The countryside consists of R (1 ≤ R ≤ 100,000) bidirectional roads, each linking two of the N (1 ≤ N ≤ 5000) intersections, conveniently numbered 1..N. Bessie starts at intersection 1, and her friend (the destination) is at intersection N.

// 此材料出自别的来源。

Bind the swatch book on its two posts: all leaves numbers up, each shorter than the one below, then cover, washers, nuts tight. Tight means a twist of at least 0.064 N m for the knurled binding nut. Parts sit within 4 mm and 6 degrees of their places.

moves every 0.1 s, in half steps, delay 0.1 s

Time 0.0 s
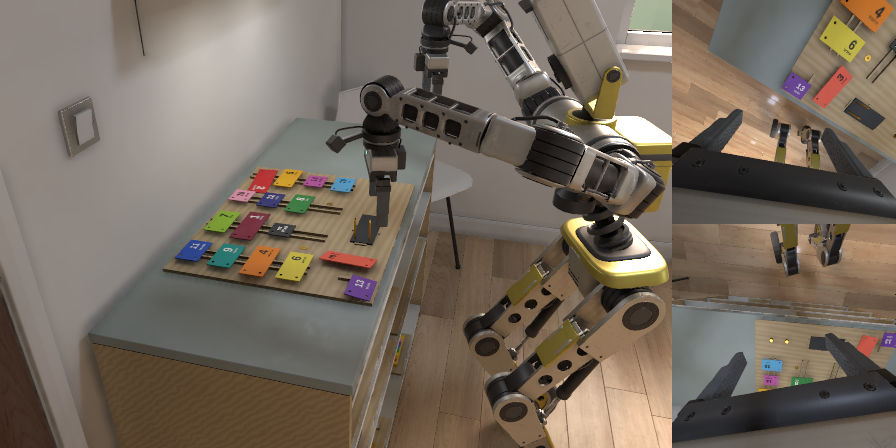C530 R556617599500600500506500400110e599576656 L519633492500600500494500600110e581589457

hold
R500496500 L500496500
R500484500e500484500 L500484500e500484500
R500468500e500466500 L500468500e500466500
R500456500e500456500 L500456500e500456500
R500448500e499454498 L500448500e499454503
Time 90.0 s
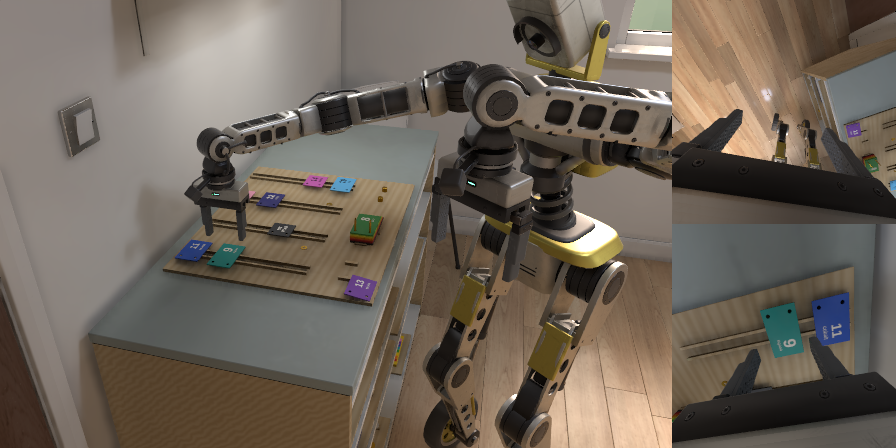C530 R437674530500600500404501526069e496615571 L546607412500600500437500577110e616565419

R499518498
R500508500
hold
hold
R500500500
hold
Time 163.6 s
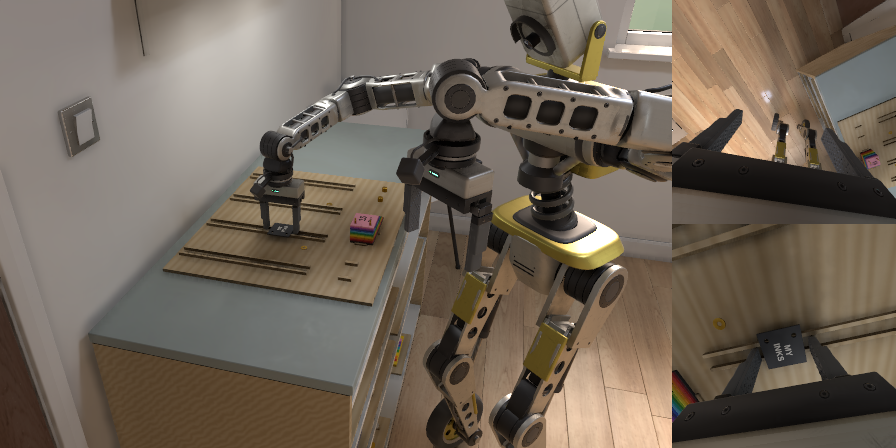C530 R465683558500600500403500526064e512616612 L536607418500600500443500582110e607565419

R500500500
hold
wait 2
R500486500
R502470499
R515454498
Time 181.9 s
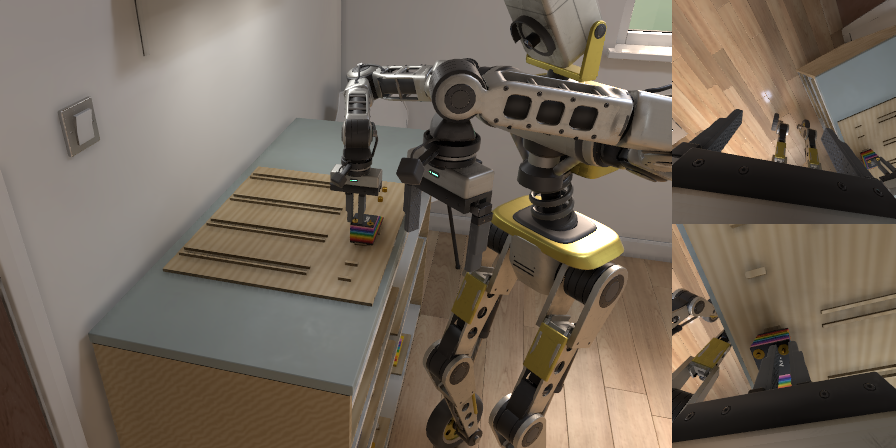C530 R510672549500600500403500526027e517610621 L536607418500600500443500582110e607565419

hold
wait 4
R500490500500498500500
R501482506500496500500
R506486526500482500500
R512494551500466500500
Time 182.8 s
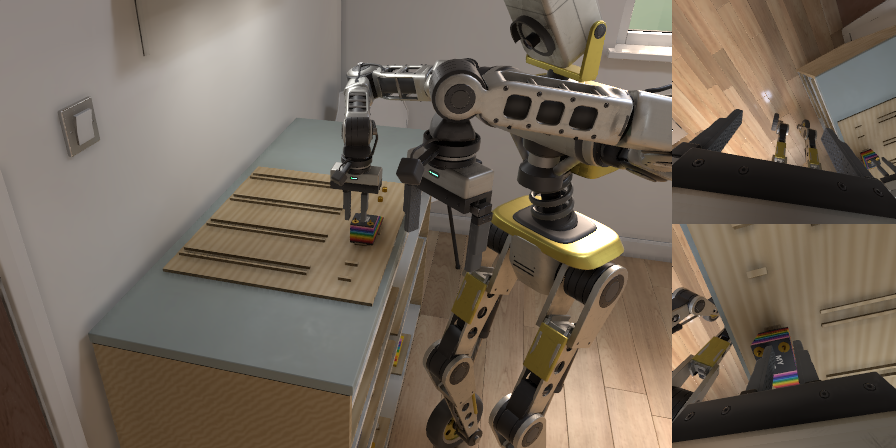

The second-shortest path may share roads with any of the shortest paths, and it may backtrack i.e., use the same road or intersection more than once. The second-shortest path is the shortest path whose length is longer than the shortest path(s) (i.e., if two or more shortest paths exist, the second-shortest path is the one whose length is longer than those but no longer than any other path).

Input

Line 1: Two space-separated integers: N and R 
Lines 2.. R+1: Each line contains three space-separated integers: A, B, and D that describe a road that connects intersections A and B and has length D (1 ≤ D ≤ 5000)

Output

Line 1: The length of the second shortest path between node 1 and node N

Sample Input

4 4
1 2 100
2 4 200
2 3 250
3 4 100

Sample Output

450

Hint

Two routes: 1 -> 2 -> 4 (length 100+200=300) and 1 -> 2 -> 3 -> 4 (length 100+250+100=450)

题意：有N个路口，R条道路，道路可以双向通行。问1号路口到N号路口的次短路长度，同一条边可以经过多次。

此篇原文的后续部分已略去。